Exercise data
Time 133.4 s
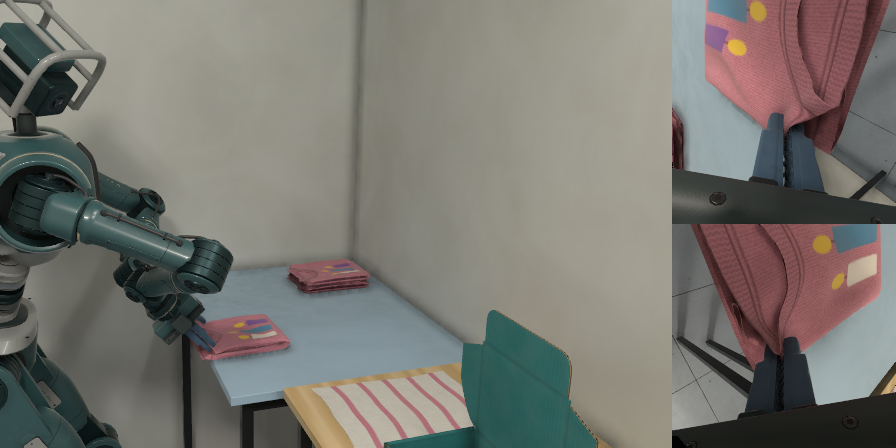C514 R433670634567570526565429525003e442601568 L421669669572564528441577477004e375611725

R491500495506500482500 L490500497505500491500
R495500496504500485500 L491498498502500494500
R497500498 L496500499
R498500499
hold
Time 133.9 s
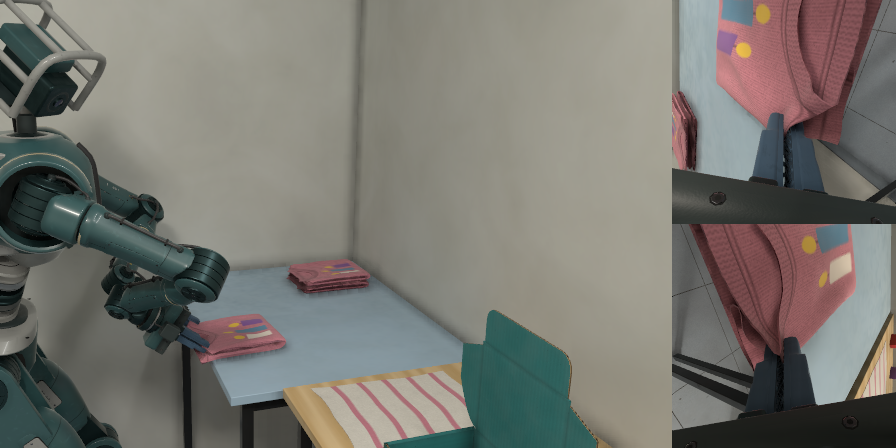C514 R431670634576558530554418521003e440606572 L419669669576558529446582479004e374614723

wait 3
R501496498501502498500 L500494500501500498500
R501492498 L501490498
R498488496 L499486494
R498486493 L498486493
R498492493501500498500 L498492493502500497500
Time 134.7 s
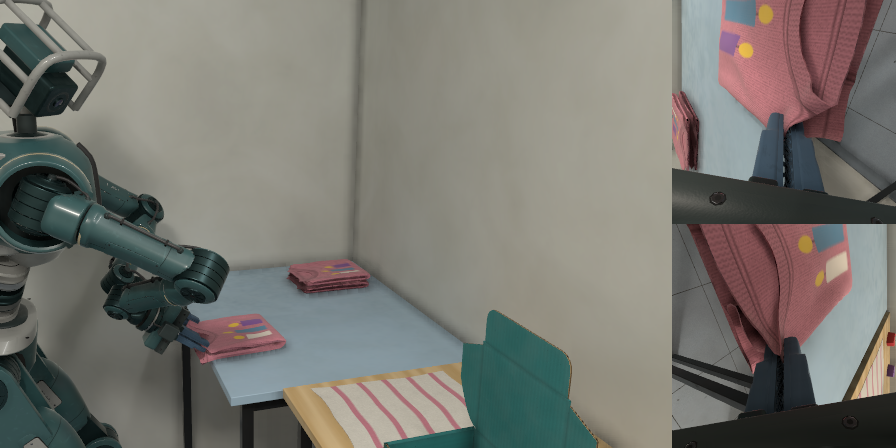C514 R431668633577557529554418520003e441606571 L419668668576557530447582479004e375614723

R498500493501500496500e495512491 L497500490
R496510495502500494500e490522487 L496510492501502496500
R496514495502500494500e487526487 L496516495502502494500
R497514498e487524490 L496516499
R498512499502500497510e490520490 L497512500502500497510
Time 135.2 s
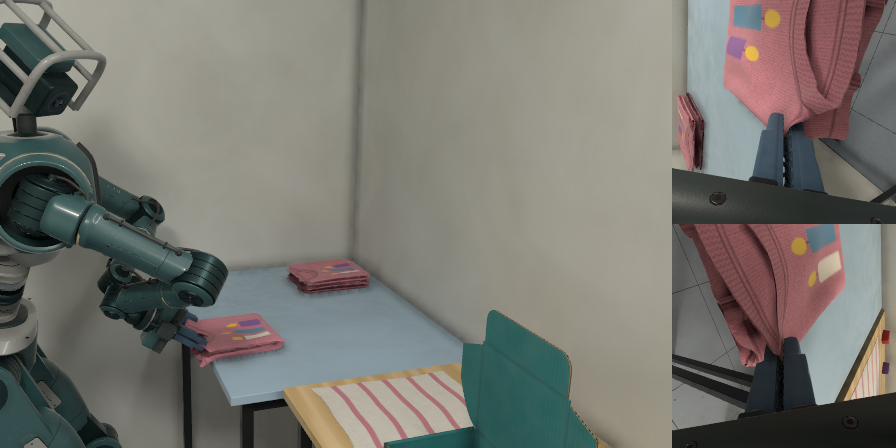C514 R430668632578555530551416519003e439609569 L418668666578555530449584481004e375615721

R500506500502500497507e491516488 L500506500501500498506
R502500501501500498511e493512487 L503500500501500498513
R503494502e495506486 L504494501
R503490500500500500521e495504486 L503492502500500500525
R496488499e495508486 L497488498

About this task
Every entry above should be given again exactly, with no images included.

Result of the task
Time 133.4 s
C514 R433670634567570526565429525003e442601568 L421669669572564528441577477004e375611725

R491500495506500482500 L490500497505500491500
R495500496504500485500 L491498498502500494500
R497500498 L496500499
R498500499
hold
Time 133.9 s
C514 R431670634576558530554418521003e440606572 L419669669576558529446582479004e374614723

wait 3
R501496498501502498500 L500494500501500498500
R501492498 L501490498
R498488496 L499486494
R498486493 L498486493
R498492493501500498500 L498492493502500497500
Time 134.7 s
C514 R431668633577557529554418520003e441606571 L419668668576557530447582479004e375614723

R498500493501500496500e495512491 L497500490
R496510495502500494500e490522487 L496510492501502496500
R496514495502500494500e487526487 L496516495502502494500
R497514498e487524490 L496516499
R498512499502500497510e490520490 L497512500502500497510
Time 135.2 s
C514 R430668632578555530551416519003e439609569 L418668666578555530449584481004e375615721

R500506500502500497507e491516488 L500506500501500498506
R502500501501500498511e493512487 L503500500501500498513
R503494502e495506486 L504494501
R503490500500500500521e495504486 L503492502500500500525
R496488499e495508486 L497488498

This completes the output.